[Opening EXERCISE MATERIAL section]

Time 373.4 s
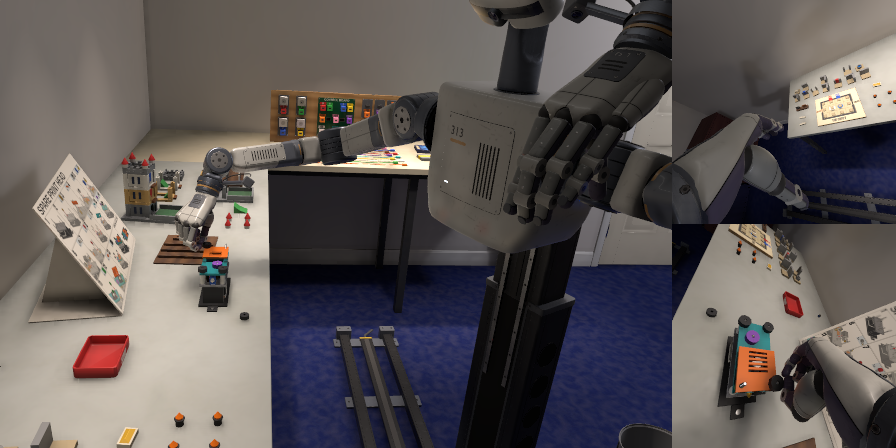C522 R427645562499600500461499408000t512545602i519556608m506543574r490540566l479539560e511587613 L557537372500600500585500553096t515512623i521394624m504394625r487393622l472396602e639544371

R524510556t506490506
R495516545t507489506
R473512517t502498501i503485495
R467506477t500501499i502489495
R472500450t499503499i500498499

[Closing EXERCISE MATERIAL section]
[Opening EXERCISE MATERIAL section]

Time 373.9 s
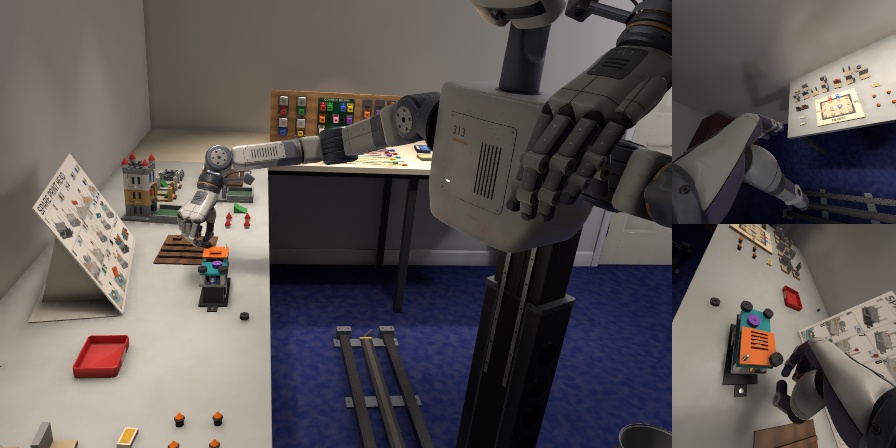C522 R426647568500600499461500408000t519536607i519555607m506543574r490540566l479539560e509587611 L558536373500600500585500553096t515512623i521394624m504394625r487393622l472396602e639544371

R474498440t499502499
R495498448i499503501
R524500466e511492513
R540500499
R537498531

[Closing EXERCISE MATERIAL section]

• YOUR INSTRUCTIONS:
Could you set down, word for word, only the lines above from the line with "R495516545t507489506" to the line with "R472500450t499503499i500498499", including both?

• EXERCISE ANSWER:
R495516545t507489506
R473512517t502498501i503485495
R467506477t500501499i502489495
R472500450t499503499i500498499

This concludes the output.